This guide will cover the local usage of the Phobius 1.01 tool (Käll, Krogh, and Sonnhammer 2007) for the prediction of transmembrane protein topology, plus signal peptides.

A Linux based system with Miniconda will be required for this guide and some high computing power is suggested, such a system might exist for your institution or can be purchased through an online cloud computing provide. Follow my guide on cloud based VM setup here: https://scottc-bio.github.io/guides/Virtual-machines-for-bioinformatics.html

A basic understanding of LINUX such as creating and moving directories etc. is assumed for this guide.

1 Downloading the Phobius 1.01 tool

Like many protein prediction tools, Phobius is hidden behind a licensing agreement and needs a manual download from: https://software.sbc.su.se/phobius.html

This cannot be downloaded on the command line and instead needs to be manually downloaded and moved to your computing cluster. File management tools like WinSCP are useful for this because they allow you to drag and drop files between your local machine and the VM or computing cluster you are using.

Otherwise, the Windows powershell can be opened and prior to connecting to the VM or cluster, the file can be transferred.

scp path\to\download\phobius101_linux.tgz user@ipforyourcluster:~

Notice the backslashes used on Windows for file paths. The path to the file will depend on where you saved the download, and the address for your VM or cluster will change. If it is a VM you have setup the address will likely be ‘root@’ followed by the IP of the VM. If you are on a managed cluster it will likely have the format ‘username@’ followed by the IP, where your username will change.

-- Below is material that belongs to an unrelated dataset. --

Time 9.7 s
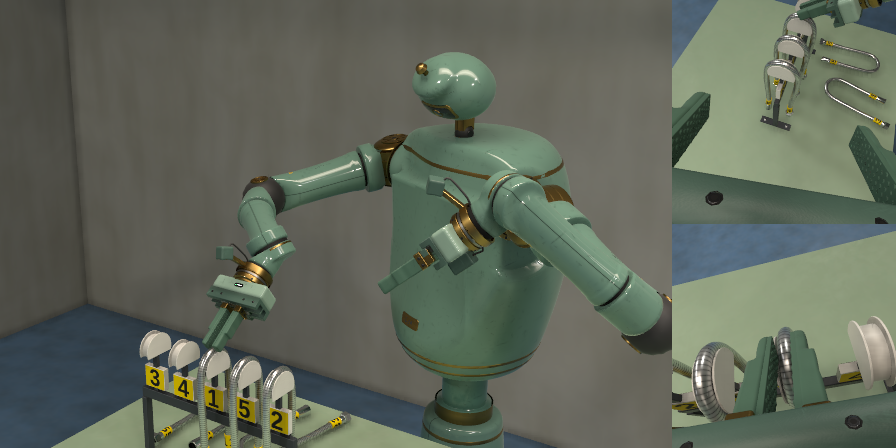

This will move the file to the root directory of your system, which is perfectly reasonable as we will install phobius system wide in a conda evnironment anyway. But if you want the download file to be somewhere tidier, you can always move it by changing the path after the address of your cluster e.g. ‘:/path/to/desired/location’. Or you can move it after connecting.

2 Installing Phobius

Connect to the system.

ssh user@ipforyourcluster

Can now move the file somewhere else if you haven’t done this already.

mv phobius101_linux.tgz path/to/your/desired/location

Now let’s set up a dedicated conda environment.

conda create -n phobius_env python=3.10 -y
conda activate phobius_env

Install the ‘predector’ stub package which gives the tool needed to register the download.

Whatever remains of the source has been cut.